In den Gesprächen zwischen Kirchen und Behörden zum Kirchenasyl hatte es zuletzt geknirscht. Die vom Bundesamt für Migration und Flüchtlinge angedrohte verschärfte Fristenregelung führte zu Verärgerung. Die Frist bis zur Überstellung eines Flüchtlings im Dublin-III Verfahren, sollte im Fall eines Kirchenasylsuchenden von 6 auf 18 Monate verlängert werden. Damit wäre das Kirchenasyl praktisch dem illegalen „Abtauchen“ eines Flüchtling gleich gesetzt worden.
Projekt Kirchenasyl: Mehr Dialog statt langer Fristen
Inzwischen wurde eine Einigung zwischen Kirchen und Bundesamt erzielt und die Entscheidung über eine längere Frist aufgeschoben. Die Probephase bis zum Herbst soll genutzt werden, um organisatorische Voraussetzungen für die Zusammenarbeit zwischen Bundesamt und Kirchen, auch auf regionaler Ebene, zu schaffen.
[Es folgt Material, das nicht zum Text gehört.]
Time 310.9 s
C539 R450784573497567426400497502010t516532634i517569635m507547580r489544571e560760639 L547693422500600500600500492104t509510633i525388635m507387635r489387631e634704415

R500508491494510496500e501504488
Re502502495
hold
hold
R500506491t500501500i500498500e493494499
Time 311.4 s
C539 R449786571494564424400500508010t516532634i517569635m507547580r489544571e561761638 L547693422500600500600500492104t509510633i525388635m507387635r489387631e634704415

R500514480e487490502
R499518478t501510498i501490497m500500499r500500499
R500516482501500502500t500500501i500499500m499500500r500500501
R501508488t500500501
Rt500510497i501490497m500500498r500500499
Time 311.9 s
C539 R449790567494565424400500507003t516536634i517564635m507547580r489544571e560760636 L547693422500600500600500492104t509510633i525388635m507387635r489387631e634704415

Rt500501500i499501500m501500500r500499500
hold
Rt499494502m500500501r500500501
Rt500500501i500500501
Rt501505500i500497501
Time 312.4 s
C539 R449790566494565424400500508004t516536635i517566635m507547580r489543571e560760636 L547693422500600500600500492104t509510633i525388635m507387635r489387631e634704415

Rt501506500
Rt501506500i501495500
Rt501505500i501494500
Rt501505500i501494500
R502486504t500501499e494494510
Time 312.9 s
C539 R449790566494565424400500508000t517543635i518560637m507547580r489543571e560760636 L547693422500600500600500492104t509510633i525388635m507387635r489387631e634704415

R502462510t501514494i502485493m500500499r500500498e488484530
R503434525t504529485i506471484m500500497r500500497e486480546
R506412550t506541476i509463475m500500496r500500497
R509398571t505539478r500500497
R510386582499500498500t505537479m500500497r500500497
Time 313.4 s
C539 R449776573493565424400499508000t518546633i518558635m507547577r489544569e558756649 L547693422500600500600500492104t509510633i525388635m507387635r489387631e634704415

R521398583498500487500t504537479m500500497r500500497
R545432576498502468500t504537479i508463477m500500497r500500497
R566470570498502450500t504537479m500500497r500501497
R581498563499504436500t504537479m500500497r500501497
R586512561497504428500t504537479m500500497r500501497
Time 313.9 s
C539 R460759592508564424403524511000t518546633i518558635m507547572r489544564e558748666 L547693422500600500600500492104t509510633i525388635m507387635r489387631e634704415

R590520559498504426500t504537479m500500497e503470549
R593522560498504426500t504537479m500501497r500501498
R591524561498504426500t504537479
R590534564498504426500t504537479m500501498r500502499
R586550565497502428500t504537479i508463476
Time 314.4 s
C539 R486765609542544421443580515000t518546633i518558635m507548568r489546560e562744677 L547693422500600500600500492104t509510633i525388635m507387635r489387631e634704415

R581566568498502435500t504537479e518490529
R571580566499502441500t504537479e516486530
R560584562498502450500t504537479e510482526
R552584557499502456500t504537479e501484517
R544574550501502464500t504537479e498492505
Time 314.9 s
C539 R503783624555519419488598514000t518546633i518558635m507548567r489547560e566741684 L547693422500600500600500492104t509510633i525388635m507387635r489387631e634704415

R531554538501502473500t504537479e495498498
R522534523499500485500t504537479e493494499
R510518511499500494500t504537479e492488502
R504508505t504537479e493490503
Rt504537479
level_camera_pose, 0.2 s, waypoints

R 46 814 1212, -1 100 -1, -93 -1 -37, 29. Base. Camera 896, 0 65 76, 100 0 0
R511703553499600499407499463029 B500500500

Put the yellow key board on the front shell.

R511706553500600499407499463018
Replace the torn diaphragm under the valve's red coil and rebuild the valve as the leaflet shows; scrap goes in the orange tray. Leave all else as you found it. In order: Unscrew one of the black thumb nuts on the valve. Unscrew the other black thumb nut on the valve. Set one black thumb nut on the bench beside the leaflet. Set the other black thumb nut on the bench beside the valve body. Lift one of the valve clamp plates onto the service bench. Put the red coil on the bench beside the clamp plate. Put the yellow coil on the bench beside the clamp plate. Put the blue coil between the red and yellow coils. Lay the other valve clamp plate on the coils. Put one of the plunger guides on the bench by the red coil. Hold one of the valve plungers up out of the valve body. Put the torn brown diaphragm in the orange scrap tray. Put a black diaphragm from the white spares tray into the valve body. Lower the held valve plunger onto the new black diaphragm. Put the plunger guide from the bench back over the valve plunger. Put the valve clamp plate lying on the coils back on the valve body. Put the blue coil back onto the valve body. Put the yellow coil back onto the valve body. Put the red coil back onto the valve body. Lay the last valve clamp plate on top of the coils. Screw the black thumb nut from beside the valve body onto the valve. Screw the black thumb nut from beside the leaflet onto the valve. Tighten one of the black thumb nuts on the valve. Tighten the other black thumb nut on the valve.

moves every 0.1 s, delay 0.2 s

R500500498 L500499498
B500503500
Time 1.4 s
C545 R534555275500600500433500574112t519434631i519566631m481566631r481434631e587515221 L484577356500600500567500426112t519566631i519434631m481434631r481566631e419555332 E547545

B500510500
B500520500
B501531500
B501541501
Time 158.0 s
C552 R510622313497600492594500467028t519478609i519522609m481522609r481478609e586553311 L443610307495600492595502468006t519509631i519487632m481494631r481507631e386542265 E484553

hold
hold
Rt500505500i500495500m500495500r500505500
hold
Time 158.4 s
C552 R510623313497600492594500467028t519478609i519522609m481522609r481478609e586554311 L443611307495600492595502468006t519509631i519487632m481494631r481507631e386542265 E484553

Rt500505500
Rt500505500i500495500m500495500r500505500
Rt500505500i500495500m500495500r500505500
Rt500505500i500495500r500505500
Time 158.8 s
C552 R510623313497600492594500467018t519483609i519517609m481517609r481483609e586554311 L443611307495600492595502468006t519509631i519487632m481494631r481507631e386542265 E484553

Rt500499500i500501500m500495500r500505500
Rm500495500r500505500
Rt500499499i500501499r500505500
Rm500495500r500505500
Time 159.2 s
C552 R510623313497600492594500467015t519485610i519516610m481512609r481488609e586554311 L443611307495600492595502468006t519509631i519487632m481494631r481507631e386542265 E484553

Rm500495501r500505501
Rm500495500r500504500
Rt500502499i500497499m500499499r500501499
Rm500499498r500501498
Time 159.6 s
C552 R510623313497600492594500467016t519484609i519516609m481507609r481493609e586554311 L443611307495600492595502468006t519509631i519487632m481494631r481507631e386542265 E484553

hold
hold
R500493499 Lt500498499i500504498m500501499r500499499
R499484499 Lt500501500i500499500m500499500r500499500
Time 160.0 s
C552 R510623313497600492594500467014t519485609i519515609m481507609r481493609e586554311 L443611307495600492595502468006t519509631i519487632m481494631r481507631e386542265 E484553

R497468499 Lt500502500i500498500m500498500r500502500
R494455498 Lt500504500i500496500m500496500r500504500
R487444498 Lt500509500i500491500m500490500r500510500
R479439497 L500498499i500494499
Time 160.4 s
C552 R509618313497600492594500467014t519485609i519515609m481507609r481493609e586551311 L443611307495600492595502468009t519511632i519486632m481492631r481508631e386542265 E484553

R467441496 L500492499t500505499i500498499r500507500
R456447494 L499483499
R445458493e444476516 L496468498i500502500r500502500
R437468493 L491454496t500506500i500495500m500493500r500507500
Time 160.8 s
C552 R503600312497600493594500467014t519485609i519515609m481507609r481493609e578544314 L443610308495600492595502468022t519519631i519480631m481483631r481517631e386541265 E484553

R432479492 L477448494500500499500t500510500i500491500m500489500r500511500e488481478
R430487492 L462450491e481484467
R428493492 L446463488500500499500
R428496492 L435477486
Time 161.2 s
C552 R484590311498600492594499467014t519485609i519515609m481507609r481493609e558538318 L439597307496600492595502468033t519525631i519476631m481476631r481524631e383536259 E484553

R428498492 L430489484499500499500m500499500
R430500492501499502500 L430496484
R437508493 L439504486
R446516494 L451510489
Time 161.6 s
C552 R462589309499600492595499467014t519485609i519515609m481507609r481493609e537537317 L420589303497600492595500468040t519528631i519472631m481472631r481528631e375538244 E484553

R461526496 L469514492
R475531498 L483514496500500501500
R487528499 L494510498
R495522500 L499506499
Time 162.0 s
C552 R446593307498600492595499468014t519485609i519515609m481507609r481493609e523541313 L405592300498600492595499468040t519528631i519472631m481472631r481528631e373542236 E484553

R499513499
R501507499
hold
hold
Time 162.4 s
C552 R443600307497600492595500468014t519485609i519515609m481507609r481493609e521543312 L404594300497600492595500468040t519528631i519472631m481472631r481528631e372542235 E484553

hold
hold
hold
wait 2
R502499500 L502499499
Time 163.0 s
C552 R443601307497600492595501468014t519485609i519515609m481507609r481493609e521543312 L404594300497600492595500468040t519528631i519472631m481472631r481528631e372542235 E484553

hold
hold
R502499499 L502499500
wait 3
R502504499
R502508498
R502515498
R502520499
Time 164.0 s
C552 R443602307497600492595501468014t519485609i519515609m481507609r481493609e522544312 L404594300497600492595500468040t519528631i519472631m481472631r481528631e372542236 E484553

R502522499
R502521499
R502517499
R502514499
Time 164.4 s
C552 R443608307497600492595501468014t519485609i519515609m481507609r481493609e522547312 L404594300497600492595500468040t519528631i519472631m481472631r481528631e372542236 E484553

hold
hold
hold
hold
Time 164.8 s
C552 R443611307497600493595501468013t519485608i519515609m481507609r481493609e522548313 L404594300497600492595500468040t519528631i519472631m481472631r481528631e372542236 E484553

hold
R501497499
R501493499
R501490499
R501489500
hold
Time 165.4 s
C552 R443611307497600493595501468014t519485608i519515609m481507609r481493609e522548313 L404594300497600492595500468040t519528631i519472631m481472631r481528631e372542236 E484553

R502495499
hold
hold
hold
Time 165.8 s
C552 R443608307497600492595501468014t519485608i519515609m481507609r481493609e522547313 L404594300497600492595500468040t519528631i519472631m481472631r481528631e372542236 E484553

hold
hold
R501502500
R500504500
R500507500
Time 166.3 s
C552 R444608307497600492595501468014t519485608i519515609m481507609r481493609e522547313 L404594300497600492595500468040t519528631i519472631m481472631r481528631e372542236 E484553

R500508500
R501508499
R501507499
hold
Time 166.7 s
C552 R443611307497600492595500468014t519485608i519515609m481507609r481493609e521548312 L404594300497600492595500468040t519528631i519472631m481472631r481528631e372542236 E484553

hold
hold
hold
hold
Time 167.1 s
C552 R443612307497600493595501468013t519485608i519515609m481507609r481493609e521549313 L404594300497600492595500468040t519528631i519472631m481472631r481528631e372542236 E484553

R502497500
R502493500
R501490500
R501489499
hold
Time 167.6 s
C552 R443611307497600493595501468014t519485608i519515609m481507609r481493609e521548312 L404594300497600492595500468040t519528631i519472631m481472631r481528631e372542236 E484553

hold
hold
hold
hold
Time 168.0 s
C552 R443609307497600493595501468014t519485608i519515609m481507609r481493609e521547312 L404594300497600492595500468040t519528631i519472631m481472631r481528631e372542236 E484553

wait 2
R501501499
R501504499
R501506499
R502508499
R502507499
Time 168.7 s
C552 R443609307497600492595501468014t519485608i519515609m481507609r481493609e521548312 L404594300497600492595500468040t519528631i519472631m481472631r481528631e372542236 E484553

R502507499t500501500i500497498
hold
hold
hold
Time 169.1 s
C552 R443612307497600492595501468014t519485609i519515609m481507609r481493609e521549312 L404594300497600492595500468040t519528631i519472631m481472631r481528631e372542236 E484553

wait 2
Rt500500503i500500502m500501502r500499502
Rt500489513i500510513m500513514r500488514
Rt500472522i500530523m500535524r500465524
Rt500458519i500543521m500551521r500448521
Die Regeln für den Prozess werden dann gemeinsam festgelegt.
Die 18-Monats-Frist würde auf jeden Fall zu einer größeren Belastung führen, stellt die Evangelische Kirche von Westfalen fest. Zudem sei es sinnvoll, dass Kirchen und Bundesamt in Zukunft gemeinsam Einzelfälle frühzeitig und lösungsorientiert prüfen, um Not und Gefahr für die betroffenen Menschen abzuwenden. Die Kirchengemeinden, die sich der Herausforderung eines Kirchenasyls stellen, sieht die Westfälische Landeskirche in einer Vermittler-Rolle. Die Gemeinden würden zwischen Behörden und betroffene Flüchtlinge treten, um Zeit für weitere Verhandlungen und die Ausschöpfung aller Rechtsmittel zu gewinnen.
Die Würde der Flüchtlinge ist unantastbar
Was nach viel Bürokratie klingt, soll am Ende den Flüchtlingen im Kirchenasyl helfen. Das einzelne Schicksal steht im Vordergrund, betont die leitende Vorsitzende der Evangelischen Kirche von Westfalen, Präses Annette Kurschus: „Niemals dürfen wir vergessen, dass hinter jedem Einzelfall unverwechselbare Menschen stehen: Persönlichkeiten, deren Würde unverlierbar und unantastbar ist. In diesem Sinne arbeiten wir bisher gut mit dem Land Nordrhein-Westfalen zusammen.“
Führt diese „weltlich-geistliche“ Kooperation dazu, dass Asylsuchende bei einer akuten Gefährdung nicht mehr über ein vermeintlich sicheres Drittland in ihre Heimatländern abgeschoben werden können, ist der Dialog zwischen Kirche und Land eine Chance für die Flüchtlinge. Der Fall von Sani B. könnte die Nagelprobe für das Pilotprojekt werden.